2.2.3 Investment Flashcards
What is investment
Is the purchase of goods that are not consumed today but used in the future to create wealth
(spending on Capital goods)
What is included under the Capital goods, bought in investment
plant and machinery and infrastructure
cultivated assets (livestock and vineyards)
intellectual-property products - investment in software, research, and development (intangible fixed assets)
What is a Capital good
factories and machinery and equipment are useful not in themselves but for the goods and services they can help produce in the future
What is the difference between a Capital good and financial capital
financial capital are funds that are available to finance the production or purchase of real capital
What is gross investment
total investment on new capital inputs
What is Net investment
Is gross investment adjusted for capital consumption (depreciation)
Some new investment is needed each year to replace worn out machinery
If gross investment in a given year is higher than Capital consumption….
net investment will be positive and the size of an economy’s capital stock will grow
Since 1970, UK investment has been on average X% of GDP per year. For other developed countries, the average has been Y%
X=20
Y=24
Why does investment happen
- Replace worn out capital which has depreciated in value
- New technology that will make firms more efficient (however this is not always the case)
- Increases in aggregate demand that result in firms needing to increase capacity
- Change in interest rates and the number of loans available from banks (with an increase in demand, there is usually increasing investment too)
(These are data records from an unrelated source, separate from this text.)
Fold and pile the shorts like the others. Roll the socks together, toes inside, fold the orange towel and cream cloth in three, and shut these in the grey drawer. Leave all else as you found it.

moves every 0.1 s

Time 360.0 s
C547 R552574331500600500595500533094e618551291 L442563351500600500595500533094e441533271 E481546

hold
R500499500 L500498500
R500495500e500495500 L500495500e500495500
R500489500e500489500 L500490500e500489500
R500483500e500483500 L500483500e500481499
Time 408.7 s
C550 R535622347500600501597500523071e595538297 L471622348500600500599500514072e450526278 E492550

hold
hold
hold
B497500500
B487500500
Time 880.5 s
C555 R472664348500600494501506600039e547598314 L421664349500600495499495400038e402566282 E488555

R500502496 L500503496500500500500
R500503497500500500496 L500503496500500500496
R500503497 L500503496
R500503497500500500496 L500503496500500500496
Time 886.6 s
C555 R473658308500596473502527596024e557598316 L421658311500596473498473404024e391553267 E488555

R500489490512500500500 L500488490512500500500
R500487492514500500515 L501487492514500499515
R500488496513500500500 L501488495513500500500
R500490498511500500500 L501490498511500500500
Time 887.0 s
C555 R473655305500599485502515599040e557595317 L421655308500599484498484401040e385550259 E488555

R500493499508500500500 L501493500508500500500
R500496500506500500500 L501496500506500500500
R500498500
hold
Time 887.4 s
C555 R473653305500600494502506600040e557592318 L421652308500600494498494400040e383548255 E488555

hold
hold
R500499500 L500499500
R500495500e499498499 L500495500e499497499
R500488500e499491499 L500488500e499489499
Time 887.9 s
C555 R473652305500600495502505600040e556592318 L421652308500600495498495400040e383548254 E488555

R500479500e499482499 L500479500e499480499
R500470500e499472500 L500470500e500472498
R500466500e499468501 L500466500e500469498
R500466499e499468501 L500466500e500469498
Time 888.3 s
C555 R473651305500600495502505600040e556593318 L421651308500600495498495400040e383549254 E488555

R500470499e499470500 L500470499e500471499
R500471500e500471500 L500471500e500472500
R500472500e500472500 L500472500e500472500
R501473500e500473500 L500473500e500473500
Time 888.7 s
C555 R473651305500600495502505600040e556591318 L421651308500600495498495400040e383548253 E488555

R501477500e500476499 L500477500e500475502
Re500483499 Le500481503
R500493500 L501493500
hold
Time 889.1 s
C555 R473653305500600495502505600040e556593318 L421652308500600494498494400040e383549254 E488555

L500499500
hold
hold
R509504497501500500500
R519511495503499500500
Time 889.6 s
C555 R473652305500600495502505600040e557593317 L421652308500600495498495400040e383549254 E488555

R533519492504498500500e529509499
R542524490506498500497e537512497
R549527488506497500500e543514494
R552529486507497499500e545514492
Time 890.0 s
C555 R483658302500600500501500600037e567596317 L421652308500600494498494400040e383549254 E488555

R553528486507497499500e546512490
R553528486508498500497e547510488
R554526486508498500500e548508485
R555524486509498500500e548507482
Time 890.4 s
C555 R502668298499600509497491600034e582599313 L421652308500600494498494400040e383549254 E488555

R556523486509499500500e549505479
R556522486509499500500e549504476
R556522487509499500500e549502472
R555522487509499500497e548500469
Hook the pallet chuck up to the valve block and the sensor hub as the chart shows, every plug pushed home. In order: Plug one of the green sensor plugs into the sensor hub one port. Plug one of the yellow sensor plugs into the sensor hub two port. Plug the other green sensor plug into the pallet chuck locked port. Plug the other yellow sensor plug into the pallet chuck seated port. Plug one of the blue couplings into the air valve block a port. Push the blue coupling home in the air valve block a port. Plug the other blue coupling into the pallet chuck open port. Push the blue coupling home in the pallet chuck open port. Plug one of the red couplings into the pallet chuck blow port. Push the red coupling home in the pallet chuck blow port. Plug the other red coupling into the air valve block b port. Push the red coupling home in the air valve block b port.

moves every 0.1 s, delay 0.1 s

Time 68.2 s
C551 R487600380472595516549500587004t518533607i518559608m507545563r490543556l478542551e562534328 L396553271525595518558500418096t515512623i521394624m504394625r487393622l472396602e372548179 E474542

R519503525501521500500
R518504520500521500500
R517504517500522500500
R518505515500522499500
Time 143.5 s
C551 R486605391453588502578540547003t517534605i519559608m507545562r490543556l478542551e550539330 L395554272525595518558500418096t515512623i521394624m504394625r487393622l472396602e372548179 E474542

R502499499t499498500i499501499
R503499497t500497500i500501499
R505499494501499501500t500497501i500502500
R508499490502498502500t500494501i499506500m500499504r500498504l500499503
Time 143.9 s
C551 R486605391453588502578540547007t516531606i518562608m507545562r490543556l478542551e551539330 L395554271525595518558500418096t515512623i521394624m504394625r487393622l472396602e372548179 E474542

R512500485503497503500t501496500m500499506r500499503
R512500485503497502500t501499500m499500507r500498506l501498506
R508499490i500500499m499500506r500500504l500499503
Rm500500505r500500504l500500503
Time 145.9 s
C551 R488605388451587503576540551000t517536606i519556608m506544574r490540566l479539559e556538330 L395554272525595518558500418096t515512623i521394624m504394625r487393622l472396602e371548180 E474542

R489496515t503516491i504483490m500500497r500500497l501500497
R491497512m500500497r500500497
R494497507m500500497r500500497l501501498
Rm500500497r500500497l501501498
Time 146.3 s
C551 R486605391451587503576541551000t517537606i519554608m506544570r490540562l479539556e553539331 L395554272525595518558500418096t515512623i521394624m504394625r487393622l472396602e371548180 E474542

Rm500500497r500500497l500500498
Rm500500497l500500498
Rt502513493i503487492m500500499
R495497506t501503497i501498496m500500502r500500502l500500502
- Changes in profit made by business which can be re-invested
What are the 6 factors that will affect levels of investment
- the rate of economic growth
- business expectations and confidence
- Keynes and ‘animal spirits
- demand for exports
- interest rates
- access to credit
- the influence of government and regulations
How do interest rates affect the level of investment
If interest rates are low in the economy, it means that the cost of borrowing is low, hence a greater incentive to borrow money and invest.
Therefore, the marginal propensity to invest will increase with interest rates being lower.
Which are the two way, firms fund investment
borrowing money or by reinvesting retained profits.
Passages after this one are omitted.